Queen-Cheyenne Wade speaks to Zoom participants about the Holistic Emergency Alternative Response Team (HEART) in Cambridge, which she helped found.

HEART independent of police

“We wanted to make sure that we were not just getting service providers and community organizations, but community members who were actually living in over-policed communities, unhoused folks who were actually experiencing police interaction, and seeing the way that connected to other carceral or punishment-based systems,” Wade said.

The group, led by a senior management team, began meeting with interested people weekly, working on a zero hierarchy, collaborative process of community education, collective designand defunding/ allocation.

When HEART eventually has enough implementation, Wade said, organizers hope it will offer evidence that this type of model works better than traditional policing.

“There is a large community of people around the country and around the globe that are not being serviced or supported by our system, and reforming it is just not going to work,” she said. “HEART is going to have zero police interaction, meaning that police are not going to be called if HEART is there and HEART will not call the police.”

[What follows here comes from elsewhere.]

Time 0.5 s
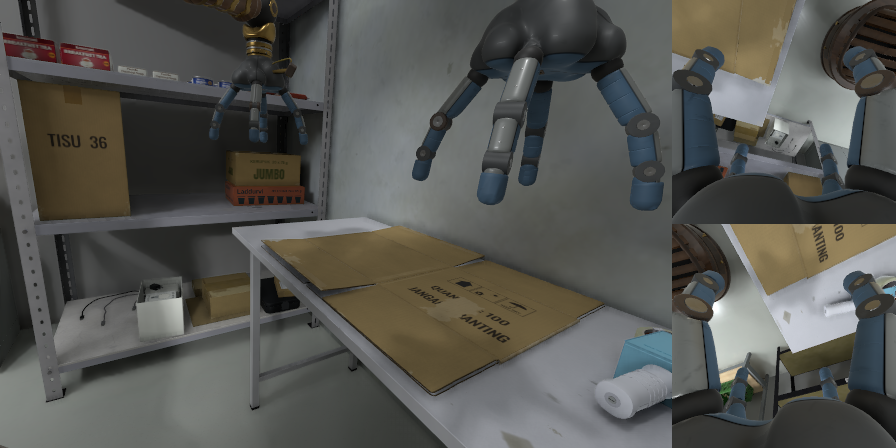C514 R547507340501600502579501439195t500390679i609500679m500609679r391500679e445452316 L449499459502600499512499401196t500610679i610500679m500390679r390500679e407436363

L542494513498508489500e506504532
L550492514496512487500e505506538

Looking at the root causes of why harm and conflict arise in communities is inherent in the consensual care HEART wants to provide for its Cambridge community.

The research the HEART team has been doing includes interviews and surveys of policed individuals within the Cambridge community, especially youths, revolving around their experiences and how a nonviolent program would help them feel supported. As a result, HEART is acting as a quasi nongovernmental organization, meaning it is funded by the city in part, but is not part of city government and is gathering other funding.

Part of HEART’s research included learning about other community- and holistic based safety programs across the country. While HEART (like any specific city program), Wade said, can’t be “copy and pasted” into another city, it’s important to understand how other programs before them have fulfilled varying community needs.

Questions from the audience were fielded by Traprock Center for Peace and Justice member Pat Hynes of Montague, many of which included inquiries about how to sustain a process like that of HEART in smaller Western Massachusetts towns, and discussion about including police in these conversations. Wade emphasized the importance of collective ownership and support, and why she believes that process should center on folks most impacted by the system rather than those running it.

“We can’t keep centering the police on thinking about alternatives because, honestly, they’re not motivated to think about an imagined alternative,” Wade said. “They’re not living in fear of police violence. They’re not living in the margins.”